Vamos amigos, lo digan como lo digan, la muerte es el fin y, entre otras cosas, es el acto doloroso de despedir para siempre a alguien que estuvo con uno y ya no estará más. Incluso para quienes no son católicos, es una decisión difícil de tomar. Quienes dudan en la encrucijada quizás se pregunten por qué es lícito quitarse la vida, dejando de lado toda esperanza en una curación. O también desde qué medida un sufrimiento es insoportable, de tal suerte que es preferible morirse a seguir sintiéndolo. Preguntas que quizás no tengan respuestas. La ciencia médica, por su parte, ha demostrado que existen tratamientos paliativos eficaces, que atenúan el dolor sin necesidad de eliminar la vida. La idea de que “no hay otra salida” muchas veces es producto de una cultura que no tolera el sufrimiento en ninguna de sus formas.
La incultura general que padecen muchos pueblos ha llegado también a sus congresos, a los recintos en que se debaten las leyes. Los representantes de un pueblo, por lógica, no deberían ser muy distintos de los representados. Casos se han visto, incluso, de diputados y senadores que reivindican su ignorancia y su atraso como una manera de demostrar que son parte de la sociedad. La porción incivil y bárbara, obviamente. Y así, cuando se trata de discutir sobre la vida y la muerte, se confunde tragedia con supuesto derecho. Se legisla como si la existencia humana fuera una propiedad privada de la que cada uno puede disponer libremente, ignorando que toda vida tiene una dimensión social y comunitaria que excede al individuo.
Por eso no llama la atención que el Congreso uruguayo, al sancionar la ley que autoriza a matar a quien quiere morir, lleve por nombre “muerte digna”, como si no morir por mano propia fuera algo indigno. Y, por otra parte, que se festeje con vítores, aplausos y abrazos una ley que, si los legisladores están convencidos, debiera haberse celebrado de manera más sobria. Sin alborozo, porque ¡caramba!, al final de cuentas estaban aclamando la muerte. Que, aunque la maquillen de derecho, sigue siendo irreversible, y quienes la promueven como solución no suelen mencionar los riesgos de presión sobre personas vulnerables, mayores o enfermas, que pueden sentirse una carga y “elegir” morir para no molestar. La libertad absoluta, en estos casos, suele ser una ficción útil para las estadísticas.

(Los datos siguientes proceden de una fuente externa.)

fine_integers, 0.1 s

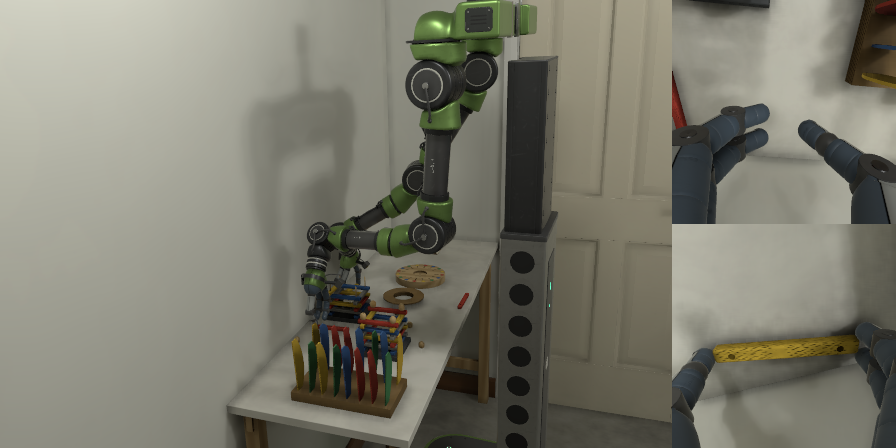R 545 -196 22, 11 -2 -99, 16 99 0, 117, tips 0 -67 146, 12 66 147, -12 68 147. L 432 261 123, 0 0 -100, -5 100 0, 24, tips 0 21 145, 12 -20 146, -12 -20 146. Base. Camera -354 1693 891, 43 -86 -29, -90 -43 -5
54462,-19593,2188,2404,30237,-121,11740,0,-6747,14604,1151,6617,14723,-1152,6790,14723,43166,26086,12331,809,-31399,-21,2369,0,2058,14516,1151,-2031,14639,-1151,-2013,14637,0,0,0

Pero, ya se sabe, el culto de la muerte, tan presente en algunas (in)civilizaciones antiguas, ha vuelto por sus fueros. No solamente en el caso de la eutanasia, que también podría llamarse suicidio voluntario y aprobado, sino también en el del aborto, cuando muchos legisladores incluso lloraron de alegría cuando fue aprobado en la Argentina, como si de conquistar un derecho se hubiera tratado. La muerte de niños a manos de sus madres es una desgracia que, lamentablemente, sigue sucediendo en la Argentina. Y aquí también hay una manipulación del lenguaje: a la muerte del no nacido se la llama “interrupción voluntaria del embarazo”, como si se tratara de un trámite reversible o neutro, cuando en realidad se está extinguiendo una vida humana única e irrepetible.
No es casual que la legalización de la eutanasia y del aborto vengan envueltas en palabras amables: “muerte digna”, “interrupción voluntaria”, “derechos reproductivos”, “autonomía”. Es el triunfo de la semántica sobre la realidad: suavizar las palabras para que la conciencia no oiga el estrépito de la vida que se apaga. Pero las palabras, por más que se edulcoren, no cambian el fondo: matar sigue siendo matar.
Cuando una sociedad empieza a justificar la eliminación de los más débiles —el enfermo terminal, el anciano frágil, el niño por nacer—, se abre un camino que ya recorrieron civilizaciones que se extinguieron: el de decidir quién merece vivir y quién no.
¡Es el mundo real, estúpido!, diría un modernista. Bueno, si desde la visión actual la muerte es lo bueno, habrá que preferir nomás el mundo antiguo. Porque al menos ahí, con sus carencias, se respetaba la vida como un bien mayor, no como un trámite médico ni como un acto de soberanía individual. La muerte, por más discursos modernistas que se le adjudiquen, no es un derecho: es un hecho.
Banalizarla con aplausos y eufemismos no la hace menos grave.
Juan Manuel Aragón
A 19 de octubre del 2025, en casa. Tecleando.